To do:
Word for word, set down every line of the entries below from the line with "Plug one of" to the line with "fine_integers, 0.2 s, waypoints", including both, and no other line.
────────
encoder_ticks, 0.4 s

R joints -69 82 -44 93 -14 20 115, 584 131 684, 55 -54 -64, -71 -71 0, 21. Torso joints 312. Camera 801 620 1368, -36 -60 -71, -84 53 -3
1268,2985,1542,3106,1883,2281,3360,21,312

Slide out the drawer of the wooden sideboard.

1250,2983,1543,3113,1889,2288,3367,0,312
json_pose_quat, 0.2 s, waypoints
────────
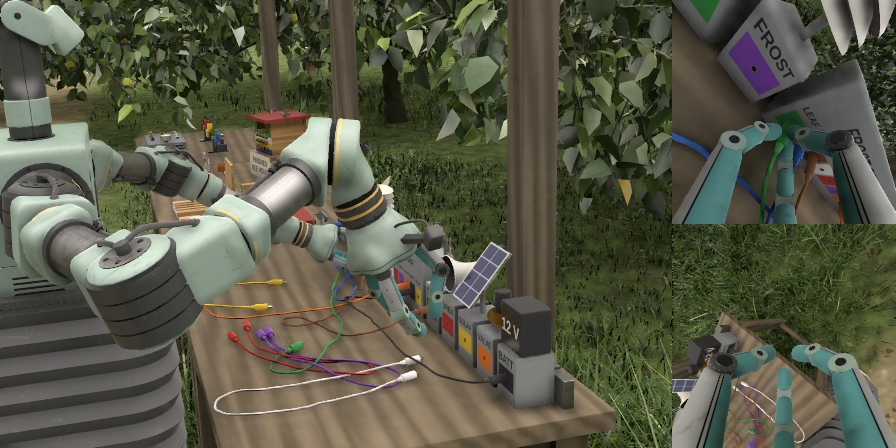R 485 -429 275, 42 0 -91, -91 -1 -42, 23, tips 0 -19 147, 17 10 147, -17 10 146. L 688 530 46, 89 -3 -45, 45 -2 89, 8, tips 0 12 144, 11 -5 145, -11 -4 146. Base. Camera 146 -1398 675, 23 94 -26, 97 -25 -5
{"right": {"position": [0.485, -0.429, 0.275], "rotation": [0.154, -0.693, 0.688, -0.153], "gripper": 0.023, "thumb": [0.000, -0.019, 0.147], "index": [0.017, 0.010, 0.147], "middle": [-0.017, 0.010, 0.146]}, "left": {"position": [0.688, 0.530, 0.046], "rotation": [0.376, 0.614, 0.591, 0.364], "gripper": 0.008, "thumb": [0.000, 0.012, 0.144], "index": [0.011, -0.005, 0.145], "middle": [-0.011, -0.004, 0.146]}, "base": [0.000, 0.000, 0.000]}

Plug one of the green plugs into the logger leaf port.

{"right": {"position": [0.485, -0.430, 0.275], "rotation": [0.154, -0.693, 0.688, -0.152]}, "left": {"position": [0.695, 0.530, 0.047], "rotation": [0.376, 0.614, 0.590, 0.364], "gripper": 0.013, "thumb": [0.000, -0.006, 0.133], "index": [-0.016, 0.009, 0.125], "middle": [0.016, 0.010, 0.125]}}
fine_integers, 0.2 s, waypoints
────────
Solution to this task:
Plug one of the green plugs into the logger leaf port.

{"right": {"position": [0.485, -0.430, 0.275], "rotation": [0.154, -0.693, 0.688, -0.152]}, "left": {"position": [0.695, 0.530, 0.047], "rotation": [0.376, 0.614, 0.590, 0.364], "gripper": 0.013, "thumb": [0.000, -0.006, 0.133], "index": [-0.016, 0.009, 0.125], "middle": [0.016, 0.010, 0.125]}}
fine_integers, 0.2 s, waypoints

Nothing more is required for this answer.